An old and homely grandmother accidentally summons a demon. She mistakes him for her gothic-phase teenage grandson and takes care of him. The demon decides to stay at his new home.

It isn’t uncommon for this particular demon to be summoned—from
exhausting Halloween party pranks in abandoned barns to more legitimate (more
exhausting) ceremonies in forests—but it has to admit, this is the first time
it’s been called forth from its realm into a claustrophobic living room bathed
in the dull orange-pink glow of old glass lamps and a multitude of wide-eyed,
creepy antique porcelain dolls that could give Chucky a run for his money with
all of their silent, seething stares combined. Accompanying those oddities are
tea cup and saucer sets on shelves atop frilly doilies crocheted with the
utmost care, and cross-stitched, colorful ‘Home Sweet Home’s hung across the wood-paneled
walls.

It’s a mistake—a wrong number, per se. No witch it’s ever
known has lived in such an, ah, dated,
home. Furthermore, no practitioner that ever summoned it has been absent, as if
they’d up and ding-dong ditched it. No, it didn’t work that way. Not at all.
Not if they want to survive the encounter.

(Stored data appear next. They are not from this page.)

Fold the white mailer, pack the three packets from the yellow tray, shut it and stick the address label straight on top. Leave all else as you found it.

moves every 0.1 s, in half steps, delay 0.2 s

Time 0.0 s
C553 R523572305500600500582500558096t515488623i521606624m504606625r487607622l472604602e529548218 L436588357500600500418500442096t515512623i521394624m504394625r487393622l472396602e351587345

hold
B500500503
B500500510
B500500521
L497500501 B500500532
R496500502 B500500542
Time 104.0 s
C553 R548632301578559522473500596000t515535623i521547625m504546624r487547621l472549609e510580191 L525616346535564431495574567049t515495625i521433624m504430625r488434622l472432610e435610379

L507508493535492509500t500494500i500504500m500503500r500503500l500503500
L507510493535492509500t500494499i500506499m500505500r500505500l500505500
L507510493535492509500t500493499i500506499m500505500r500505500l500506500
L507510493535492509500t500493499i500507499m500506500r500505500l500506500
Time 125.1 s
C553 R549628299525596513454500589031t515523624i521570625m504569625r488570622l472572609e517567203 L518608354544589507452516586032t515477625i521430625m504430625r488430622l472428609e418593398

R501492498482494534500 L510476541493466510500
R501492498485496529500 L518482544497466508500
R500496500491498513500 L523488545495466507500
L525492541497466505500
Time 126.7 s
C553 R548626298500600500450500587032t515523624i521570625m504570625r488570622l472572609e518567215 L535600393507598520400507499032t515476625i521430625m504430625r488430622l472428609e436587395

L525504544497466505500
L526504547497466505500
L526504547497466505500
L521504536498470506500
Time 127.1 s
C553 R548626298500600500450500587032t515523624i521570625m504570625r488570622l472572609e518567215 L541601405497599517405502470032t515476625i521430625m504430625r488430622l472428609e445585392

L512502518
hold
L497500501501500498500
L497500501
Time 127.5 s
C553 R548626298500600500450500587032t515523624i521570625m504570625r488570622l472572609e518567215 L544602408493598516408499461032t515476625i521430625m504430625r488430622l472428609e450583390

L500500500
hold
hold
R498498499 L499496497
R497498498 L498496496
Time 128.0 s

It hears the clinking of movement in the room adjacent—the kitchen,
going by the pungent, bitter scent of cooled coffee and soggy, sweet sponge
cakes, but more jarring is the smell of blood. It moves—feels something slip
beneath its clawed foot as it does, and sees a crocheted blanket of whites and greys
and deep black yarn, wound intricately, perfectly, into a summoning circle. Its summoning circle. There is a small splash
of bright scarlet and sharp, jagged bits of a broken curio scattered on top,
as if someone had dropped it, attempted to pick it up the pieces and pricked their finger.
It would explain the blood. And it would explain the demon being brought into
this strange place.

As it connects these pieces in its mind, the inhabitant of
the house rounds the corner and exits the kitchen, holding a damp, white dish
towel close to her hand and fumbling with the beaded bifocals hanging from her
neck by a crocheted lanyard before stopping dead in her tracks.

Now, to be fair, the demon wouldn’t ordinarily second guess
being face-to-face with a hunchbacked crone with a beaked nose, beady eyes and
a peculiar lack of teeth, or a spidery shawl and ankle-length black dress, but
there is definitely something amiss here. Especially when the old biddy lets
her spectacles fall slack on her bosom and erupts into a wide, toothy (toothless)
grin, eyes squinting and crinkling from the sheer effort of it.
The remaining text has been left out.